Dvorak’s Piano Quintet in A Major, which will be performed on Sunday, Feb. 13, at Studio A at the Red Deer College Arts Centre, definitely falls into this category, with the last three of its four movements based on folk dances, said Lapalme.

Dvorak, who lived in an area called Bohemia — now part of Czech Republic — opened his piano quintet with a “gorgeous” cello solo that contains nationalistic elements.

“There’s a melancholy, Slavic feel to it. You know you’re not listening to music from Italy,” said Lapalme , who added the other movements flip-flop between sad and happy.

Lapalme considers this piece one of three great piano quintets written during the Romantic era (along with works by Brahms and Schumann). He said the chamber musicians are excited to be performing it because “all the parts are marvelous.”

Violinist Kai Gleusteen and his pianist wife Catherine Ordronneau are joining Red Deer Symphony orchestra members cellist Janet Kuschak, violist Dean O’Brien and violinist Naomi Delafield.

Gleusteen is a Calgary native who is concert master for an opera house in Barcelona. His wife is a solo pianist from Paris.

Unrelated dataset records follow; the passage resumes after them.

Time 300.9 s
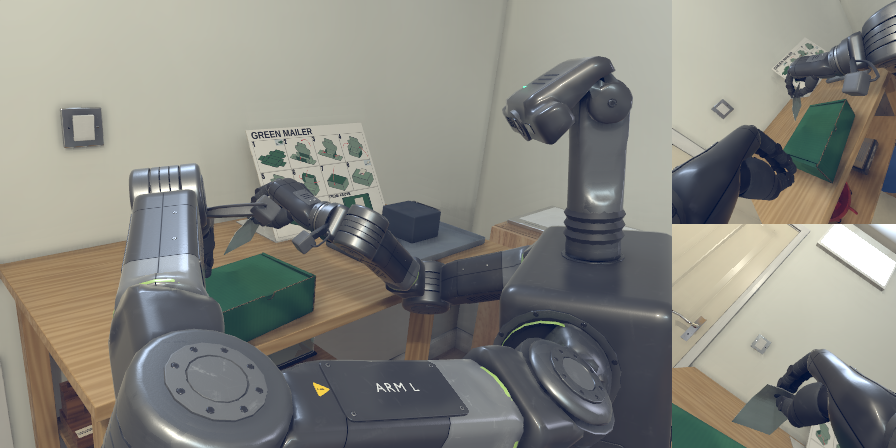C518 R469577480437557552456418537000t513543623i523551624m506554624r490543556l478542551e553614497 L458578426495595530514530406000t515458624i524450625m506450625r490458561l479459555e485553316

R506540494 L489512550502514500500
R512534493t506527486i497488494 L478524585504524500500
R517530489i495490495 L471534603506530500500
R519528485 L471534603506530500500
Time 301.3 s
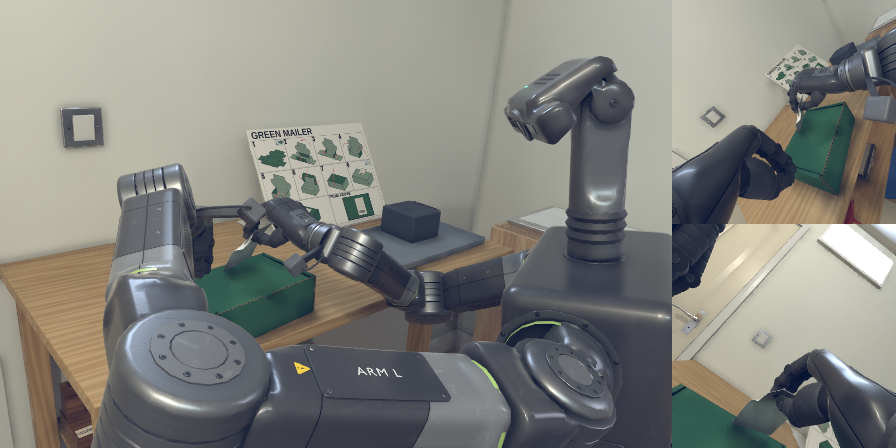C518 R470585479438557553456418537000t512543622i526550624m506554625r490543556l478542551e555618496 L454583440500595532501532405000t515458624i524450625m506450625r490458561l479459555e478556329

The musicians will also perform Prokofiev’s Sonata for Violin and Piano in D Major, which has a strange history.

It was originally written for piano and flute in 1942 while the Russian composer was living in a temporary camp after being evacuated because of advancing German troops.

While such dark circumstances might be thought to have inspired a contemplative, serious composition, Lapalme said Prokofiev instead produced a “really, really happy piece.” He thinks this fuels the assumption by many who knew the eccentric, people-shy composer that he was not entirely rooted in reality.

In any case, the concerto was eventually rewritten for violin and piano, at the urging of violinist David Oistrakh, who heard it and wanted to play it.

And the versatile piece has performed double duty ever since — Lapalme said it’s equally popular, whether played with the violin or the flute.

Tickets to the 3 p.m. concert are $25 ($10 students) from Ticketmaster.